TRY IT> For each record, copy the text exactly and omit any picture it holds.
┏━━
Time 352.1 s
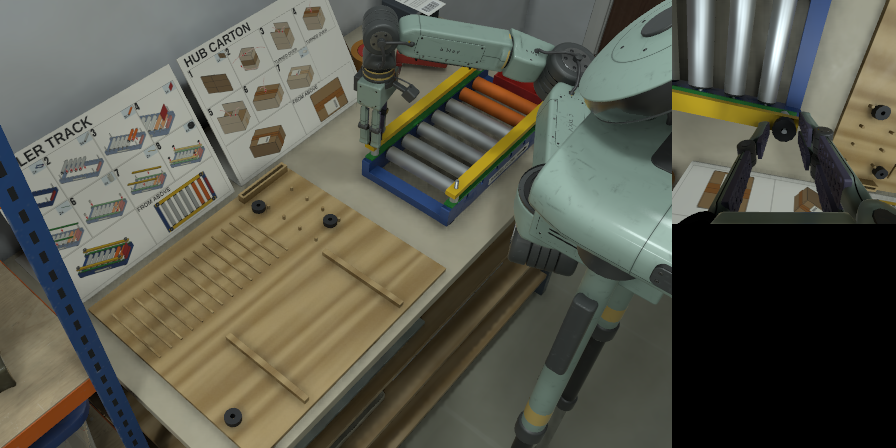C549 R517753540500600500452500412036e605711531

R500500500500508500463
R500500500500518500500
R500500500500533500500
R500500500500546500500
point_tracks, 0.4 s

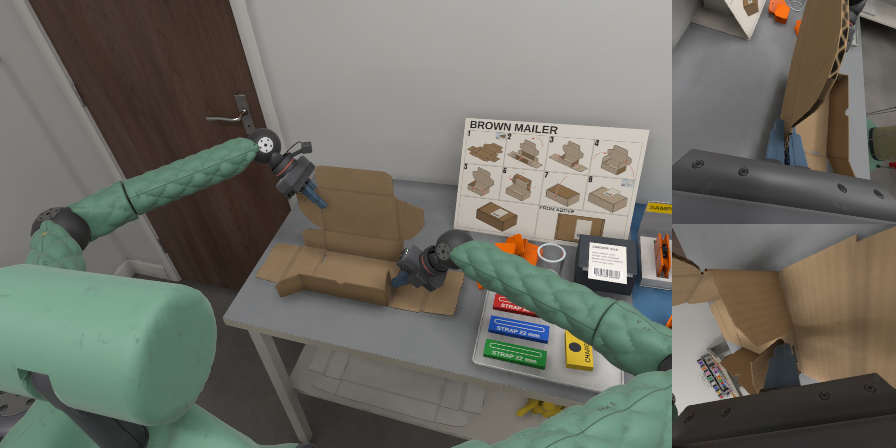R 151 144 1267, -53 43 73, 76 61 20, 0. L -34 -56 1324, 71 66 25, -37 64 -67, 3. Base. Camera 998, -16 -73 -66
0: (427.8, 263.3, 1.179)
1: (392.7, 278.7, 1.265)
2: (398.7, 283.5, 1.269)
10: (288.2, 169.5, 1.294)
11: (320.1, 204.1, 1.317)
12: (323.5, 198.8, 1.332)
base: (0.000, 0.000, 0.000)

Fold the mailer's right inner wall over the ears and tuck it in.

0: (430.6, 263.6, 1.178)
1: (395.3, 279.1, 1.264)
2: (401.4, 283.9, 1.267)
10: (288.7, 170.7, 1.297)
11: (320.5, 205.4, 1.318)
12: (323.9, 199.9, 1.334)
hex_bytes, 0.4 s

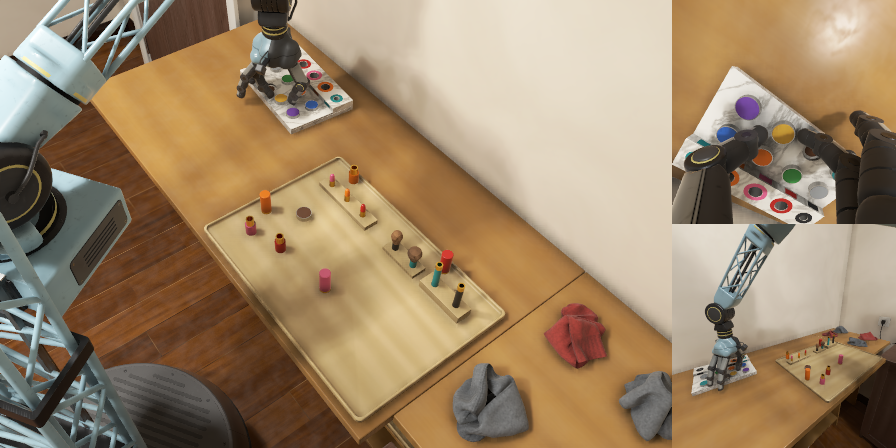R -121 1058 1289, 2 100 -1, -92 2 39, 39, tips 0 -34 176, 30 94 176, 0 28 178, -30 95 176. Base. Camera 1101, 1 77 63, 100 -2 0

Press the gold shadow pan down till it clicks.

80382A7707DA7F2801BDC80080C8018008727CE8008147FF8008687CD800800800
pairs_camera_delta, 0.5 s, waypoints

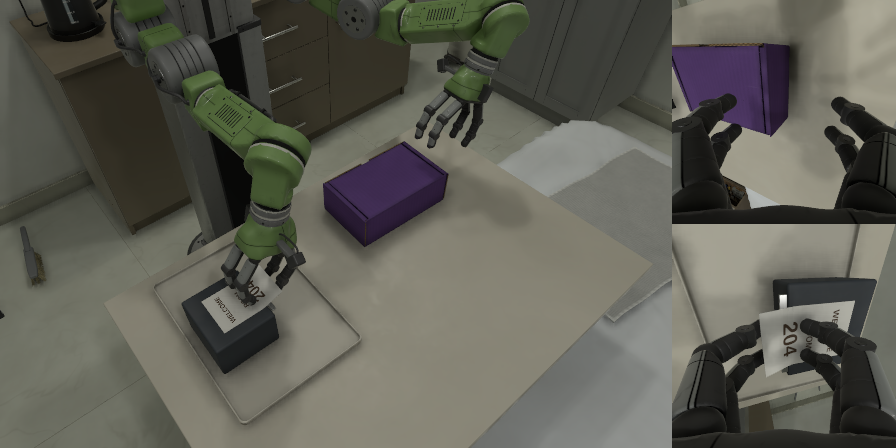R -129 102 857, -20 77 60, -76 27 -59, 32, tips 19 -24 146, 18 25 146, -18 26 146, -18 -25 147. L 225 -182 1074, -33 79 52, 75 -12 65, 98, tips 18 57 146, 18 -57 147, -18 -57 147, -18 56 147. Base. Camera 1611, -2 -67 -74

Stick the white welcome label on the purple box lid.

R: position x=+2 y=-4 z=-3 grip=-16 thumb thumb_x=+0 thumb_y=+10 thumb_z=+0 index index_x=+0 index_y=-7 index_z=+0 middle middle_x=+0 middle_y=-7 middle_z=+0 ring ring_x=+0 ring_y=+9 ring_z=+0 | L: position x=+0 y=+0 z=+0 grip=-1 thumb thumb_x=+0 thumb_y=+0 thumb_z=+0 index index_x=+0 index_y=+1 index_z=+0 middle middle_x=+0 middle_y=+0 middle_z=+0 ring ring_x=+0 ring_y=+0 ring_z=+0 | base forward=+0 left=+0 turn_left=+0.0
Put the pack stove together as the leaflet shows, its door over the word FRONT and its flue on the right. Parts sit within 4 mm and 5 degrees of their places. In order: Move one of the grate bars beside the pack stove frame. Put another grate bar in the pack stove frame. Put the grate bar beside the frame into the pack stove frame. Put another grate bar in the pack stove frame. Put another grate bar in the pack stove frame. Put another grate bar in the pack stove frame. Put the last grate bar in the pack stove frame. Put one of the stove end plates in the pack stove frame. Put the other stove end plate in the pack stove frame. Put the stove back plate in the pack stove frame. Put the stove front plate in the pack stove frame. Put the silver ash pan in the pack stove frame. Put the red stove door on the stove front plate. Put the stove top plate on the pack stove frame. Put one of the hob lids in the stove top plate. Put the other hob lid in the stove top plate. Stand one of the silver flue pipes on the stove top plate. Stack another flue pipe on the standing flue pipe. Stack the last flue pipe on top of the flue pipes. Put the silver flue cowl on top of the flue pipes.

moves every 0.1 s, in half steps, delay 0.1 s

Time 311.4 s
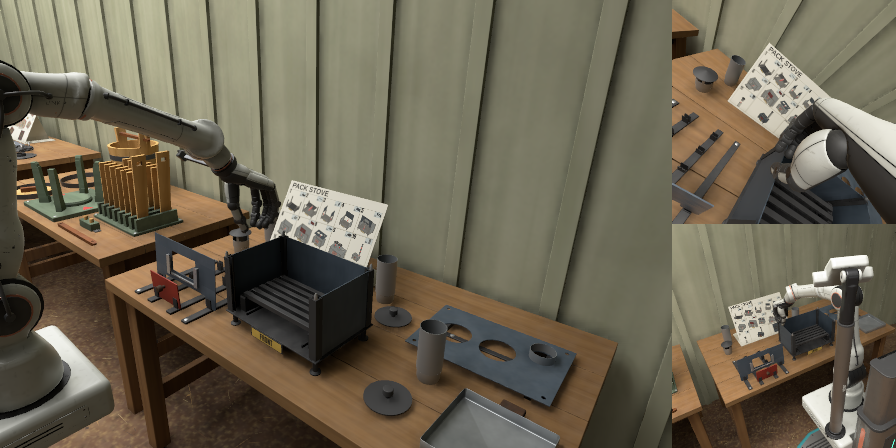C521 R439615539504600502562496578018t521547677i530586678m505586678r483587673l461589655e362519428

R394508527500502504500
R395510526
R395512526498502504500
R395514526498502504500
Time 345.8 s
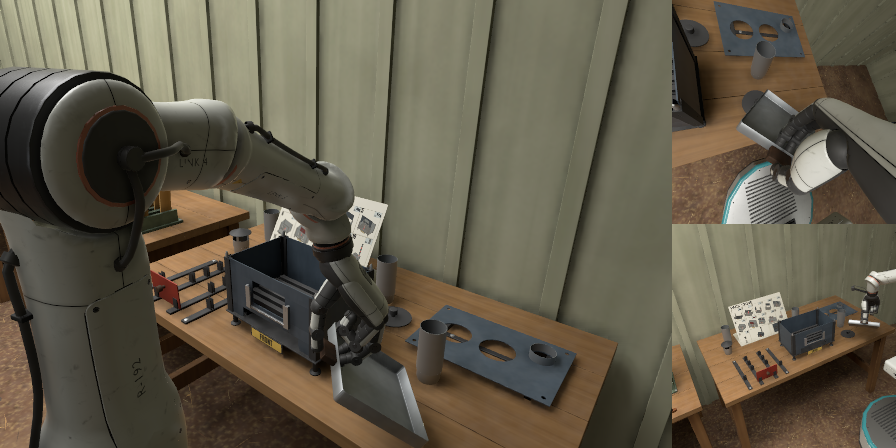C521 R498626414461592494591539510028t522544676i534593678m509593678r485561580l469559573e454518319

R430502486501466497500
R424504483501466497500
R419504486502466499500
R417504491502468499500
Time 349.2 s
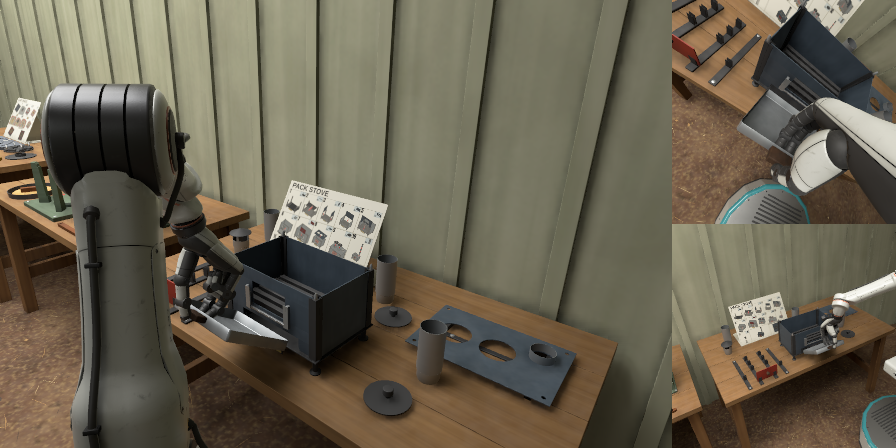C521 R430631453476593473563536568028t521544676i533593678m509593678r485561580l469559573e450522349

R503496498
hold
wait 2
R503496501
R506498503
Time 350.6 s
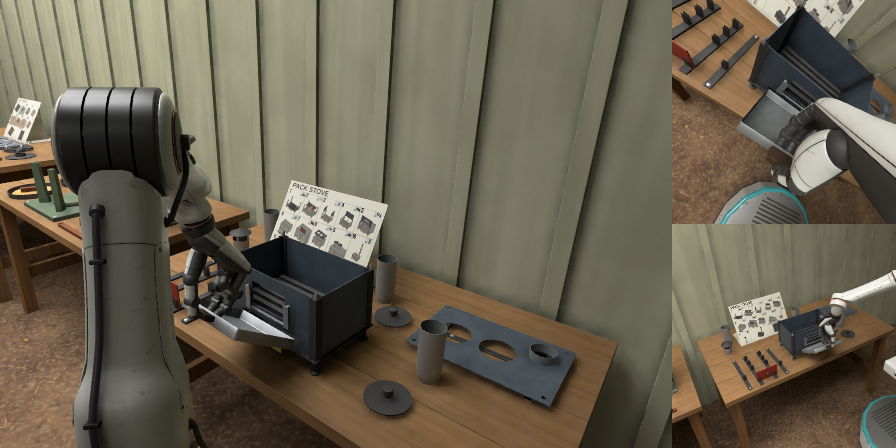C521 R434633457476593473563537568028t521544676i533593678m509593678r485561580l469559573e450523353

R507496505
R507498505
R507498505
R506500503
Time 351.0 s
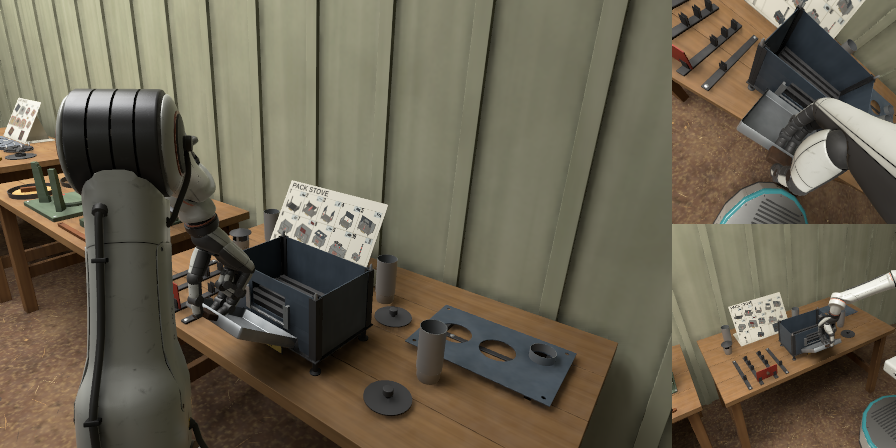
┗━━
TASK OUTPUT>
Time 352.1 s
C549 R517753540500600500452500412036e605711531

R500500500500508500463
R500500500500518500500
R500500500500533500500
R500500500500546500500
point_tracks, 0.4 s

R 151 144 1267, -53 43 73, 76 61 20, 0. L -34 -56 1324, 71 66 25, -37 64 -67, 3. Base. Camera 998, -16 -73 -66
0: (427.8, 263.3, 1.179)
1: (392.7, 278.7, 1.265)
2: (398.7, 283.5, 1.269)
10: (288.2, 169.5, 1.294)
11: (320.1, 204.1, 1.317)
12: (323.5, 198.8, 1.332)
base: (0.000, 0.000, 0.000)

Fold the mailer's right inner wall over the ears and tuck it in.

0: (430.6, 263.6, 1.178)
1: (395.3, 279.1, 1.264)
2: (401.4, 283.9, 1.267)
10: (288.7, 170.7, 1.297)
11: (320.5, 205.4, 1.318)
12: (323.9, 199.9, 1.334)
hex_bytes, 0.4 s

R -121 1058 1289, 2 100 -1, -92 2 39, 39, tips 0 -34 176, 30 94 176, 0 28 178, -30 95 176. Base. Camera 1101, 1 77 63, 100 -2 0

Press the gold shadow pan down till it clicks.

80382A7707DA7F2801BDC80080C8018008727CE8008147FF8008687CD800800800
pairs_camera_delta, 0.5 s, waypoints

R -129 102 857, -20 77 60, -76 27 -59, 32, tips 19 -24 146, 18 25 146, -18 26 146, -18 -25 147. L 225 -182 1074, -33 79 52, 75 -12 65, 98, tips 18 57 146, 18 -57 147, -18 -57 147, -18 56 147. Base. Camera 1611, -2 -67 -74

Stick the white welcome label on the purple box lid.

R: position x=+2 y=-4 z=-3 grip=-16 thumb thumb_x=+0 thumb_y=+10 thumb_z=+0 index index_x=+0 index_y=-7 index_z=+0 middle middle_x=+0 middle_y=-7 middle_z=+0 ring ring_x=+0 ring_y=+9 ring_z=+0 | L: position x=+0 y=+0 z=+0 grip=-1 thumb thumb_x=+0 thumb_y=+0 thumb_z=+0 index index_x=+0 index_y=+1 index_z=+0 middle middle_x=+0 middle_y=+0 middle_z=+0 ring ring_x=+0 ring_y=+0 ring_z=+0 | base forward=+0 left=+0 turn_left=+0.0
Put the pack stove together as the leaflet shows, its door over the word FRONT and its flue on the right. Parts sit within 4 mm and 5 degrees of their places. In order: Move one of the grate bars beside the pack stove frame. Put another grate bar in the pack stove frame. Put the grate bar beside the frame into the pack stove frame. Put another grate bar in the pack stove frame. Put another grate bar in the pack stove frame. Put another grate bar in the pack stove frame. Put the last grate bar in the pack stove frame. Put one of the stove end plates in the pack stove frame. Put the other stove end plate in the pack stove frame. Put the stove back plate in the pack stove frame. Put the stove front plate in the pack stove frame. Put the silver ash pan in the pack stove frame. Put the red stove door on the stove front plate. Put the stove top plate on the pack stove frame. Put one of the hob lids in the stove top plate. Put the other hob lid in the stove top plate. Stand one of the silver flue pipes on the stove top plate. Stack another flue pipe on the standing flue pipe. Stack the last flue pipe on top of the flue pipes. Put the silver flue cowl on top of the flue pipes.

moves every 0.1 s, in half steps, delay 0.1 s

Time 311.4 s
C521 R439615539504600502562496578018t521547677i530586678m505586678r483587673l461589655e362519428

R394508527500502504500
R395510526
R395512526498502504500
R395514526498502504500
Time 345.8 s
C521 R498626414461592494591539510028t522544676i534593678m509593678r485561580l469559573e454518319

R430502486501466497500
R424504483501466497500
R419504486502466499500
R417504491502468499500
Time 349.2 s
C521 R430631453476593473563536568028t521544676i533593678m509593678r485561580l469559573e450522349

R503496498
hold
wait 2
R503496501
R506498503
Time 350.6 s
C521 R434633457476593473563537568028t521544676i533593678m509593678r485561580l469559573e450523353

R507496505
R507498505
R507498505
R506500503
Time 351.0 s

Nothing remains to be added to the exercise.